Let docs be near family
MY SON has just completed his internship at a government hospital in the Klang Valley.
Upon completion of his internship, much to our dismay, he received a directive from the Health Ministry to report to East Malaysia within 30 days to continue his service as a doctor.
Appeal letters by my son requesting to be posted nearer to home seems to have fallen on deaf ears. As an aged father and a taxpayer, I would naturally prefer to have my children around me in my twilight years.
I am upset with the ministry for posting my son to a state situated so far away and would require air travel merely for visits. I have just suffered a heart attack and my doctors have told me that I am unfit for constant air travel in my current condition.
Further inquiries revealed that a large percentage of young doctors who are newly qualified from the Klang Valley have been posted to Sabah and Sarawak. Their appeals sometimes even with valid reasons have also fallen on deaf ears.
This trend worries me as these decisions often impact family dynamics and have implications far beyond merely moving one person away from his or her family.
While the ministry should be lauded for producing more capable young doctors and looking into the problem of shortages of doctors outside the Klang Valley, I believe these measures of sending all of our young newly qualified doctors out should be tempered with the realisation that these young people are someone’s husband, wife, son or daughter and they have duties beyond just serving their patients. I would like to appeal to the ministry to reconsider this strategy.
My son has worked hard as a junior doctor for the past two years with frequent lengthy night shifts, often with only a few hours of sleep or none at all.
The only thing these young doctors look forward to is being together with their family to have a meal during the weekends when they are off duty.
And the only way a family can get together on weekends is when they are working at least within the Klang Valley and are somewhere closer to home.
A move to send all these doctors to the two states for a further three to five years will render this impossible. I am sure other parents, whose sons or daughters are in a similar situation, feel the same way.
I also believe the choice of placement should be to some extent decided by our young doctors. A fair system of appeal should be in place where those with valid reasons should be given consideration. After all, it is also the duty of doctors to look after their aged parents, families and siblings too.
Not many can work near home
IN response to the recent letter “Let docs stay near to family,” I believe that every parent regards his or her offspring forever as children, no matter how old they are.

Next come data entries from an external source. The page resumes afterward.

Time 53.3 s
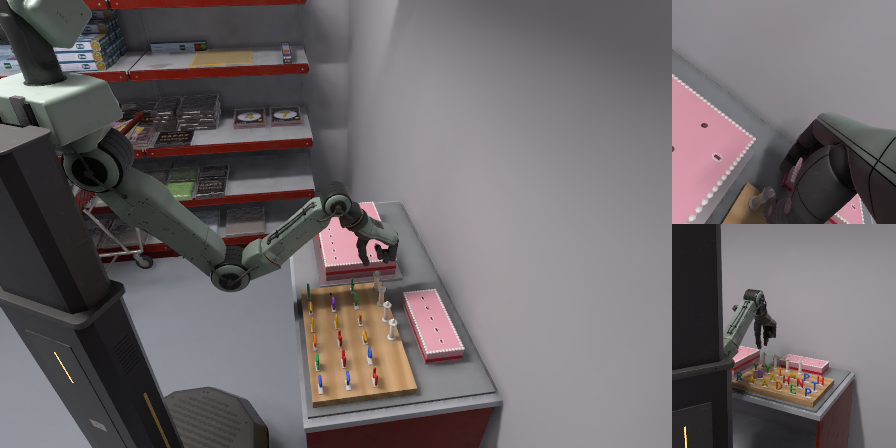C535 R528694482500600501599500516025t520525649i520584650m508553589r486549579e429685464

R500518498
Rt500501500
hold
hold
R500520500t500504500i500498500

They love to have their children around them at all times.
However, the reality of life is different and whether they are engineers, architects or sales executives, their children’s careers take them away from family – some nearer, some farther.
My friends of different professions from the Klang Valley have their careers all built up in other states like Penang, Johor and Sabah and Sarawak.
Some were sent by their companies to work and train in other countries such as Australia, the United States, China or Arabia for long periods. It is a norm, rather than an exception.
If one decides to stay near his family, one should seriously consider a change of career or start a business close to home.
The shortage of doctors in Sabah and Sarawak is real and at times, heartbreakingly appalling.
The presence of the writer’s doctor son in these states may deprive him of a few weekends with his son, but his time with his parents may deprive some families of ever seeing their loved ones again if there is a heart attack and a lack of doctors to save the patient.
The complaint about working hard in lengthy night shifts may probably gain some sympathy, but the situation has changed greatly.
With the boom in medical schools, we are actually overloaded with interns, especially in the Klang Valley.
We used to have in the best of scenario, just one intern looking after four to six patients.
Now it is two to three interns to a patient.
Their night shifts are much lighter now as five interns are being put up to do duty that can be easily done by two.
Furthermore, the Health Ministry has also set regulations requiring anyone doing night shift to be given a day off the following day.
Sufficient rest is never a question, unless there are other activities that tires the individual down.
No time, really to write long. On call on and off, on and off on Raya.
For the young doctor, I think he has a lot of 'growing up' to do.